10. The method of claim 9 further comprising adjusting the sign of the first operand such that the first operand has a positive value and adjusting the sign of the second operand based on a product of the sign of the first operand and the sign of the second operand.

11. The method of claim 10 wherein the first operand is the divisor and the second operand is the dividend.

12. The method of claim 11 further comprising converting the sign of a remainder of the division algorithm from negative to positive.

13. The method of claim 12 further comprising converting the quotient of the division algorithm to a value corresponding to the converted sign of the remainder.

14. The method of claim 13 wherein the aligning comprises shifting the divisor by a first amount sufficient to align the most significant non-zero bit to the most significant bit position of a datapath.

15. The method of claim 14 wherein the quotient and the remainder are shifted by a second amount equal to the negative of the first amount.

16. The method of claim 15 wherein the division algorithm is a radix-2 division algorithm.

17. The method of claim 15 wherein the division algorithm is a radix-10 division algorithm.

18. A system comprising:

a memory to store instructions, which when executed, are to perform a floating point division operation on an integer divisor and an integer dividend;

a processor to execute the instructions and to align the most significant non-zero bits of the divisor and dividend prior to performing the division operation;

an audio device coupled to the processor.

19. The system of claim 18 wherein the processor is to align the most significant non-zero bits by performing a left shift operation on the divisor, the left shift operation to shift the divisor left by an amount sufficient to align the most significant non-zero bit to the most significant bit position of a datapath.

20. The system of claim 18 wherein the processor is to generate the 1's complement of the divisor if the divisor is negative before performing the division operation.

21. The system of claim 20 wherein the processor is to generate the 2's complement of the dividend if the divisor is positive and the dividend is negative prior to performing the division operation.

22. The system of claim 20 wherein the processor is to generate the 2's complement of the dividend if the divisor is negative and the dividend is positive prior to performing the division operation.

23. The system of claim 20 wherein the processor is to perform a right shift operation on a quotient and a remainder of the division operation, the right shift operation to shift the quotient and the remainder right.

24. The system of claim 23 wherein the processor is to invert the sign of the remainder if the remainder is negative.

25. The system of claim 24 wherein the processor is to add a value to the quotient if the remainder is negative such that the quotient corresponds to the positive value of the remainder.
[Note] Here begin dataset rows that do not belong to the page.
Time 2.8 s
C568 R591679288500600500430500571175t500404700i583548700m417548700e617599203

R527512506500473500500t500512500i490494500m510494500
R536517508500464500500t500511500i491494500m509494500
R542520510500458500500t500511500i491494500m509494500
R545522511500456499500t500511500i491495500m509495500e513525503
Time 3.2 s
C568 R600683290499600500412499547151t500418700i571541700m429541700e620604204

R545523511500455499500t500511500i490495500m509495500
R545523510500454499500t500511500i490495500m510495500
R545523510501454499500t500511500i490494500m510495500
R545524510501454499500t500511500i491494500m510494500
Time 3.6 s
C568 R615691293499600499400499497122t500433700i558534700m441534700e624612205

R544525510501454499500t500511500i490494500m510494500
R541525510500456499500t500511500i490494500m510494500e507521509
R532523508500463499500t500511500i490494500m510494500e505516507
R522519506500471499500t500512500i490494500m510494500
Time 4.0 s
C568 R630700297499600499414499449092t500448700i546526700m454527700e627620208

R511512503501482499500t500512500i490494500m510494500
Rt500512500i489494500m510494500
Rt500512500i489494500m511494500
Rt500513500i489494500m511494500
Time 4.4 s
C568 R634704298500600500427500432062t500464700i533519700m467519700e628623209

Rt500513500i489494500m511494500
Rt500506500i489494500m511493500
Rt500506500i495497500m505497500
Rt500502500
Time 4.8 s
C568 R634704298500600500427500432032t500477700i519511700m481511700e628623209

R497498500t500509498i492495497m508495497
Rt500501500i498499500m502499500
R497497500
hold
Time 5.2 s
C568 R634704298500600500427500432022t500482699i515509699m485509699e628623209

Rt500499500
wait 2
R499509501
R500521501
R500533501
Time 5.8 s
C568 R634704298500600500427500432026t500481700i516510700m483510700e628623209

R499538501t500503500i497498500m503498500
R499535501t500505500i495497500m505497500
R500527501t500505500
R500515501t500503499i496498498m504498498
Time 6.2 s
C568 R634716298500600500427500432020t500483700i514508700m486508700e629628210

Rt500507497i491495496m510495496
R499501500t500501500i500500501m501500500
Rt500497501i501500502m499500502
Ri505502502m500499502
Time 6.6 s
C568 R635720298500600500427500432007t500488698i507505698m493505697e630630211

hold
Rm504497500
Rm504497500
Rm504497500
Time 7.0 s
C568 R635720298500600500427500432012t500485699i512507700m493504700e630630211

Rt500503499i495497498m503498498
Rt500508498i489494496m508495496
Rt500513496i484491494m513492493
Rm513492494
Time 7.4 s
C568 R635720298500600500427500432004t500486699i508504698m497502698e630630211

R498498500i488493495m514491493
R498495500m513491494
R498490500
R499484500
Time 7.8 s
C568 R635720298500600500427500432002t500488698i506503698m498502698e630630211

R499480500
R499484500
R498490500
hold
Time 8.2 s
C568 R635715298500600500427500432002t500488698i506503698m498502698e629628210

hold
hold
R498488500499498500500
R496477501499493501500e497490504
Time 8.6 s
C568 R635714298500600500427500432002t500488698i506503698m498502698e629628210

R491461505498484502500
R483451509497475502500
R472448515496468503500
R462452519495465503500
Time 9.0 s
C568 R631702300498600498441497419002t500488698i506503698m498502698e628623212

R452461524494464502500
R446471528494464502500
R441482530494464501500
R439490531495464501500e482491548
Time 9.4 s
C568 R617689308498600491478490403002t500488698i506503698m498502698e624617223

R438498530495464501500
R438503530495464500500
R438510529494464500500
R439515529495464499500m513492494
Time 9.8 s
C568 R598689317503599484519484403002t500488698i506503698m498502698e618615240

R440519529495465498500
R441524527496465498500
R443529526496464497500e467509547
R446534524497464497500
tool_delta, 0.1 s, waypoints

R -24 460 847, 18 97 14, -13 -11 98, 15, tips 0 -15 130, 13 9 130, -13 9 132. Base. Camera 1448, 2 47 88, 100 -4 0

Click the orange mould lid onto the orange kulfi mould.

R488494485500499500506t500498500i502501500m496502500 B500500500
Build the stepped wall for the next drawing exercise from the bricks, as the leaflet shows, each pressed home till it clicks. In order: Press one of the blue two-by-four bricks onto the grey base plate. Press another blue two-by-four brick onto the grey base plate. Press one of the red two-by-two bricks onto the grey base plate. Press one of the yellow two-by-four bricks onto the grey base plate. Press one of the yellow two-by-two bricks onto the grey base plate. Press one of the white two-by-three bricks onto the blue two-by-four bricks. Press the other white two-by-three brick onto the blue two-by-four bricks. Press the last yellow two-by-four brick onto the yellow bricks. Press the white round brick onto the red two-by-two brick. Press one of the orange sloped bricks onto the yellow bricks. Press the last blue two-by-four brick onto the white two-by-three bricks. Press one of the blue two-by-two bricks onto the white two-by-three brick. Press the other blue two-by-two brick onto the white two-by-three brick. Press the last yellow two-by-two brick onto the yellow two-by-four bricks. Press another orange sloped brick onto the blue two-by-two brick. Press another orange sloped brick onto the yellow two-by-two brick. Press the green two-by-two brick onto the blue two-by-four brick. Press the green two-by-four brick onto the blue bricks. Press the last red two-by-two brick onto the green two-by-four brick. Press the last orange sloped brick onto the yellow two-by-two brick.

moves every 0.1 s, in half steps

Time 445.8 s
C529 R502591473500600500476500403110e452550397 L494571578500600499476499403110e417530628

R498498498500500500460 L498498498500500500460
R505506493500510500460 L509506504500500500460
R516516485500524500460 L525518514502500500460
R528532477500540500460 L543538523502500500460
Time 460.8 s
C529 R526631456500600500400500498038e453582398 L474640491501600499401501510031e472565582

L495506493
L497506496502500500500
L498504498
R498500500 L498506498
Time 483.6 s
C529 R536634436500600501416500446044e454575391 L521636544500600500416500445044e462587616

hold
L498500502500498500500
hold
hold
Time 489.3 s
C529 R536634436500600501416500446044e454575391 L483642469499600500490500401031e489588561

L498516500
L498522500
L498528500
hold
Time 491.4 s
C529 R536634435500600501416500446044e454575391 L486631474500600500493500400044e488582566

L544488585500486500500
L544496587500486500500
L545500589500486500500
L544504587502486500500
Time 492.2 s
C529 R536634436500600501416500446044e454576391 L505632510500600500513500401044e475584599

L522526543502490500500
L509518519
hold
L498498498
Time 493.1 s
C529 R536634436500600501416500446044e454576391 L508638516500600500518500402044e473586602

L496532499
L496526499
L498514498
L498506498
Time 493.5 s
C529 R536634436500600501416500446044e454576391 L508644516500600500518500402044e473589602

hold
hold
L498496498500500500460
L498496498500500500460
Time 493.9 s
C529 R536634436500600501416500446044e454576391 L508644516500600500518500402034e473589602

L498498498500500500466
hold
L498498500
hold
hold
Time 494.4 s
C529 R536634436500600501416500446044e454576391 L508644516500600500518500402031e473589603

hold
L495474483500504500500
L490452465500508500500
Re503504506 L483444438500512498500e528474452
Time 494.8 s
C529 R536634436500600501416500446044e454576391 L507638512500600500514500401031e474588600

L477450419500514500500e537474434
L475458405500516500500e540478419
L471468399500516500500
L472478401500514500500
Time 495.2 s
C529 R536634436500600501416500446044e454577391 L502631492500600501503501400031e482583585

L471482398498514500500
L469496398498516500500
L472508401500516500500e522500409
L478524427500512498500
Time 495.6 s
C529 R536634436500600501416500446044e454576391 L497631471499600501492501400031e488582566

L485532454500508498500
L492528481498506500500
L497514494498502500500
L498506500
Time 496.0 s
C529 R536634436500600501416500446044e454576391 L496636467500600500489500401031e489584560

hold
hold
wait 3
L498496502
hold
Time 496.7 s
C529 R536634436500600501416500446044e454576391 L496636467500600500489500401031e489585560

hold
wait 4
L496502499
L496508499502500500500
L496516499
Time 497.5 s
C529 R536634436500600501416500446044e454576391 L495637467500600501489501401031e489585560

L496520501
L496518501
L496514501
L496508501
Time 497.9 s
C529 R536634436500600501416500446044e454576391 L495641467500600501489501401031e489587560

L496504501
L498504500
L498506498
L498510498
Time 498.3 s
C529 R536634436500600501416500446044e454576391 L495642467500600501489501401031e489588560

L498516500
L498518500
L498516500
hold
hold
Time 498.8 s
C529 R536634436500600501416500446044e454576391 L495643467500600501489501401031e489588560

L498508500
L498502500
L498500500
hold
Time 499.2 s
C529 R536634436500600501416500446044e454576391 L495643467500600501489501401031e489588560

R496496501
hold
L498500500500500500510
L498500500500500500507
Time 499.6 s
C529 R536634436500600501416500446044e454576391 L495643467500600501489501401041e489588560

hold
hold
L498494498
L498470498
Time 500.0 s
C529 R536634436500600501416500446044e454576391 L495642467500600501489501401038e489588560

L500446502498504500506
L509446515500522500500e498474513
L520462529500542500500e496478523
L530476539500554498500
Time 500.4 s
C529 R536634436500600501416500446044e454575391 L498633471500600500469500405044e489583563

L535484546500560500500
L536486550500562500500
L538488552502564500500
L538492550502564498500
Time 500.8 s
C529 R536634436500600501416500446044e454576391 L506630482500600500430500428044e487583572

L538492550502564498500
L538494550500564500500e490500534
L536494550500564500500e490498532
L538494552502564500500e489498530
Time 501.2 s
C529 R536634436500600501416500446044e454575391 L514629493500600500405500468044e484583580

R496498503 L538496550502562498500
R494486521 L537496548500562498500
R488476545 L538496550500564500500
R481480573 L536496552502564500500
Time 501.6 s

26. A machine-readable medium having stored thereon a set of instructions, which when executed by a machine, cause the machine to perform a method comprising:

aligning two integer operands with each other before performing a floating point division operation on the operands;

performing the floating point division operation on the operands, the operation having a number of processing cycles equal to the difference between the most significant non-zero bits more significant than the most significant zero bit of the two integer operands;

converting a negative remainder resulting from the floating point operation into a positive remainder.

27. The machine-readable medium of claim 26 further comprising instructions to convert a first of the two integer operands from a negative value to a positive value before performing the division operation.

28. The machine-readable medium of claim 27 further comprising instructions to convert the sign of a second of the two integer operands based, at least in part, on the sign of the first operand before performing the division operation.

29. The machine-readable medium of claim 28 wherein the first operand is a divisor and the second operand is a dividend.

30. The machine-readable medium of claim 29 wherein the division operation results in fewer processing cycles than a division operation performed on unaligned operands of the same size as the aligned operands.